REGULATION OF PHOTORECEPTOR PHOSPHODIESTERASE AND ITS ACTIVATION BY TRANSDUCIN ELUCIDATED BY STRUCTURAL AND BIOCHEMICAL APPROACHES

Xiongzhuo Gao, University of New Hampshire, Durham

Abstract

The photoreceptor phosphodiesterase (PDE6) is the central enzyme in the visual signaling pathway. Rod PDE6 is a heterotetramer which consists of a catalytic dimer (Pαβ) and two inhibitory γ subunits (Pγ). PDE6 differs from other phosphodiesterases (PDEs) in its unique inhibitory Pγ subunit and its interactions with a G protein, transducin (Tα) during PDE6 activation. The activity of PDE6 has to be strictly regulated for light detection by rod and cone photoreceptors. The hypotheses of my research are: (1) the overall structure of PDE6 is similar to other GAF- containing PDEs but it has some unique structural features which allow Pγ and Tα to bind; (2) multiple regions of Pγ and Tα are involved in regulation of PDE6 activity during visual transduction.

The first aim of my research is to define the important regions of Pγ stabilizing its binding to Pαβ and stimulating cGMP binding to GAFa domain of Pαβ. In order to reach this goal, we designed a series of N-terminal truncated Pγ mutants. We expressed those Pγ mutants in E. coli cells and purified them to over 90% purity. Through inhibition assays of Pαβ using these Pγ truncation mutants, we identified two regions of Pγ (a.a. 27-30 and 35-38) that primarily contribute to stabilizing Pγ binding to Pαβ; in contrast, the poly-proline region of Pγ (a.a. 18 to 26) contributes little to binding. Using these Pγ truncation mutants, we also showed that residues 27-30 are required for maximally stimulating cGMP binding to the GAFa domain of PDE6, and that neighboring amino acids (a.a. 21- 26) enhance the interactions between Pγ and GAFa domain of Pαβ that result in stimulation of cGMP binding. Experiments relying on short, synthetic Pγ peptides supported the above observations.

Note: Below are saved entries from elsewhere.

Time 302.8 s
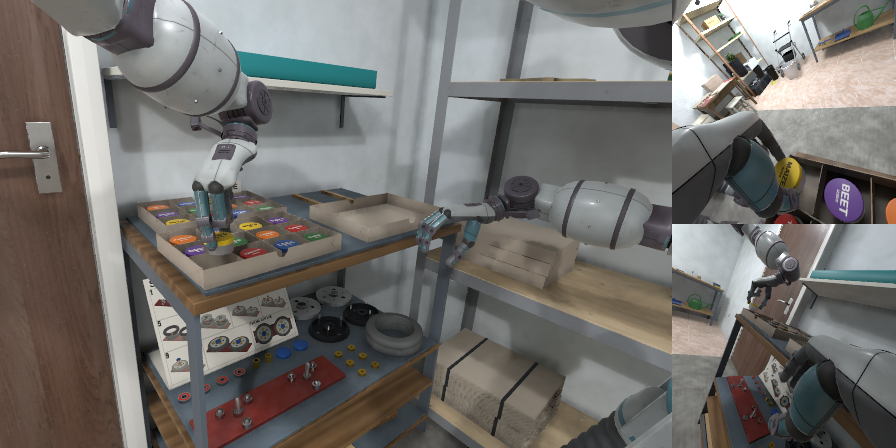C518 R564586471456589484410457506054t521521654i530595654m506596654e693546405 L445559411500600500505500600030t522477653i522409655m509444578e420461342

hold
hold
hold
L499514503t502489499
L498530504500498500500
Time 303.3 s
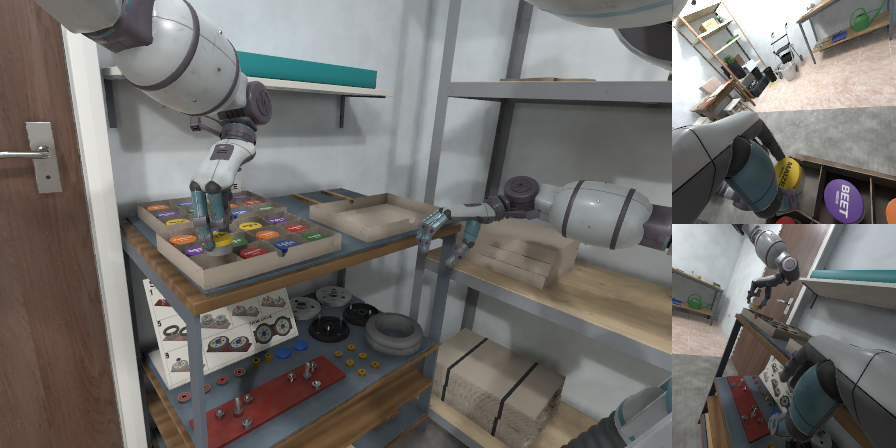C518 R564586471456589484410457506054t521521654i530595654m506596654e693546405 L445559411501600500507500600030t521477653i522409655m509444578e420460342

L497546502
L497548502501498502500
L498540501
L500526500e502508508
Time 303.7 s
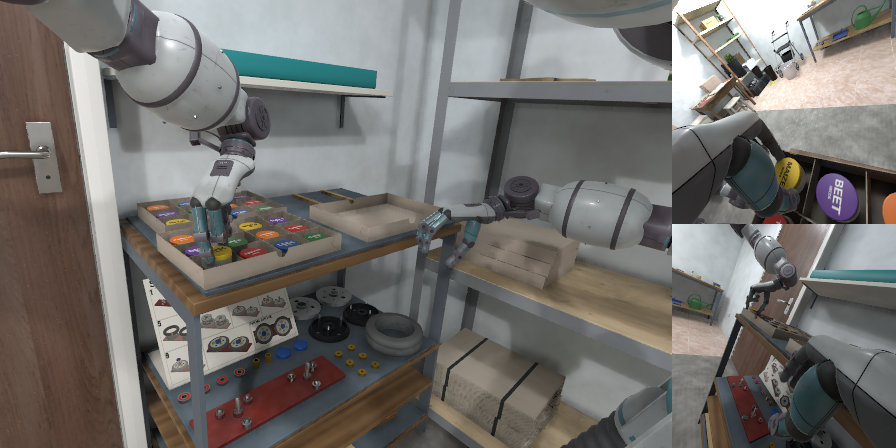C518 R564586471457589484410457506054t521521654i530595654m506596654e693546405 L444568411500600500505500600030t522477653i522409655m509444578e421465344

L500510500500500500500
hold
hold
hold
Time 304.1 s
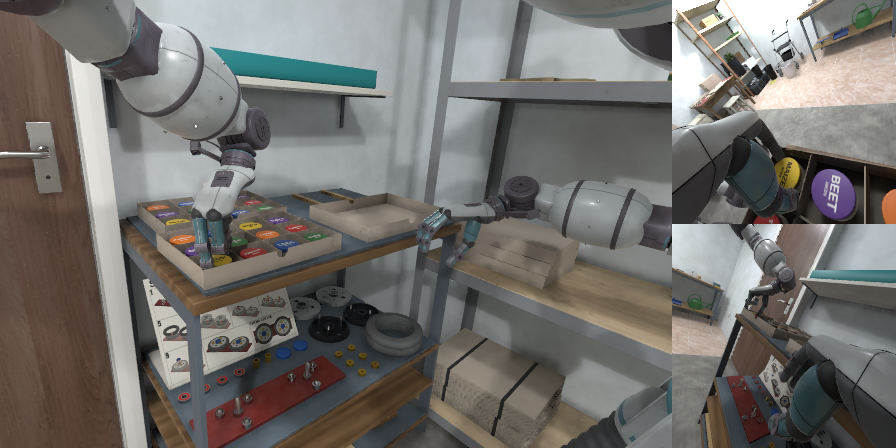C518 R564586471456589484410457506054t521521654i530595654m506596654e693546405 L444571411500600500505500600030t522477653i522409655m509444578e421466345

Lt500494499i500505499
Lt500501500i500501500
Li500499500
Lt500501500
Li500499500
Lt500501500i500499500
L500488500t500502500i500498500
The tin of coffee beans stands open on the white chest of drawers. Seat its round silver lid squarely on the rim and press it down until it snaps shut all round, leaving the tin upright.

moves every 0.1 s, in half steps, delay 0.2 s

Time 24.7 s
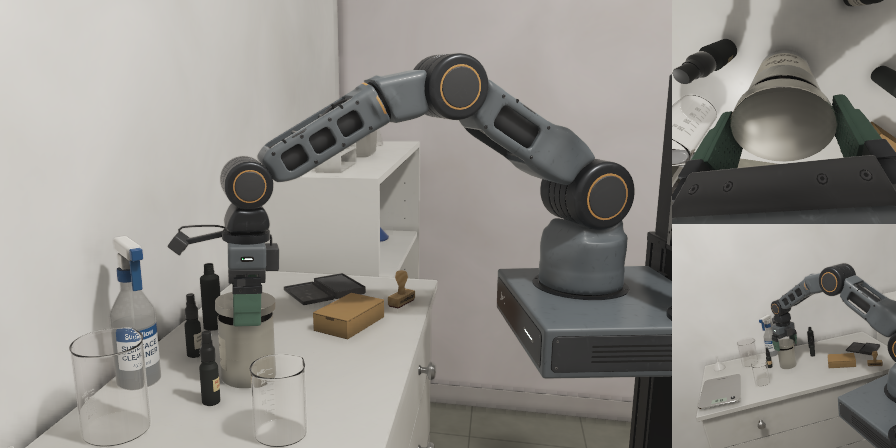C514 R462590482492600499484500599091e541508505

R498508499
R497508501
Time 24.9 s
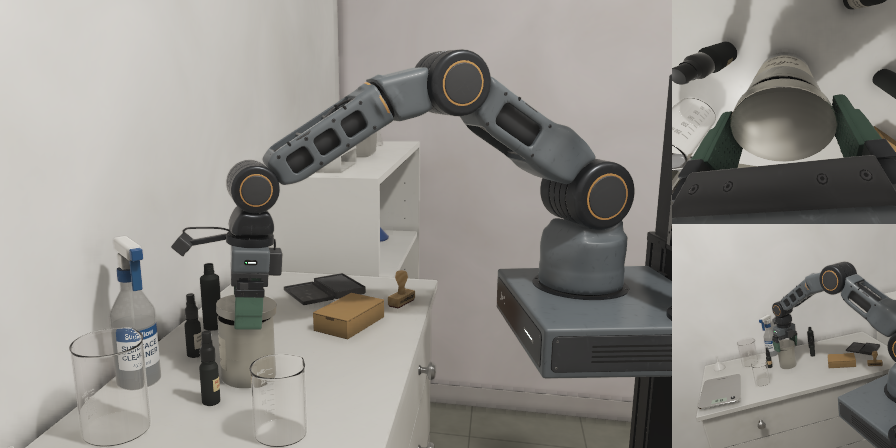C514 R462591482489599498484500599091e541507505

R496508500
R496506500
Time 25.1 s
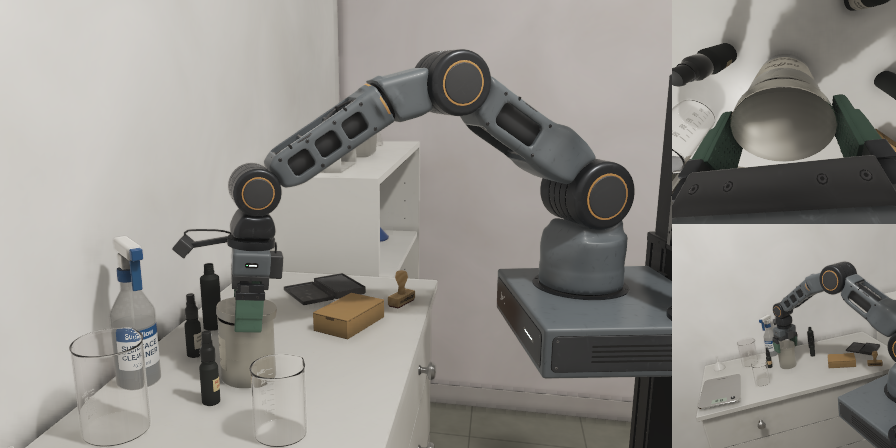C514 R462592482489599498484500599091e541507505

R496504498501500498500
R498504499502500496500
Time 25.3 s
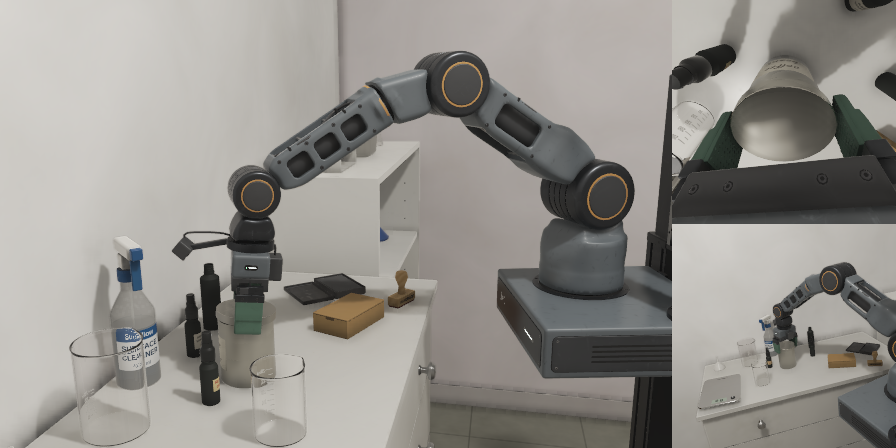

The second aim is to elucidate the structure of PDE6 holoenzyme using chemical cross-linking and mass spectrometry (MS) analysis in conjunction with homology modeling. The refined PDE6 homology model revealed an “open” conformation in its catalytic domain, which is different from the structure of another GAF-containing PDE (PDE2). The cross-linking map of Pγ with Pαβ showed that Pγ binds to Pαβ in an extended linear pattern with the N-terminus of Pγ asymmetrically interacting with the GAFa domain of Pαβ. Reconstituted PDE6 using Pαβ and photoactivatable Pγ at specific sites demonstrated that Pγ position 23 specifically cross-linked to Pα GAFa domain and Pγ position 30 preferentially binds to GAFb domain. Other positions of Pγ did not show binding preference.

The final aim of my thesis is to characterize the interaction of PDE6 with Tα. We prepared lipid vesicles to improve the interaction of these two proteins. Under the optimized conditions, we observed a cross-linked PDE6-Tα complex which migrates at 150 kDa on SDS-PAGE. By analyzing those bands, we identified multiple interaction sites between Tα and PDE6 The cross-linking results indicate that two Tα molecules bind to PDE6 to fully activate the enzyme. We also found that association of Tα with PDE6 causes an interaction shift of N-terminus of Pγ from GAFa domain to GAFb domain. Cysteine scanning mutagenesis identified that Pγ G59 and several residues in the Pγ C-terminal α-helical regions are important for PDE6-Tα interaction. This study revealed that PDE6 has a complicated regulatory mechanism by changing Pγ interaction with Pαβ and Tα during light activation.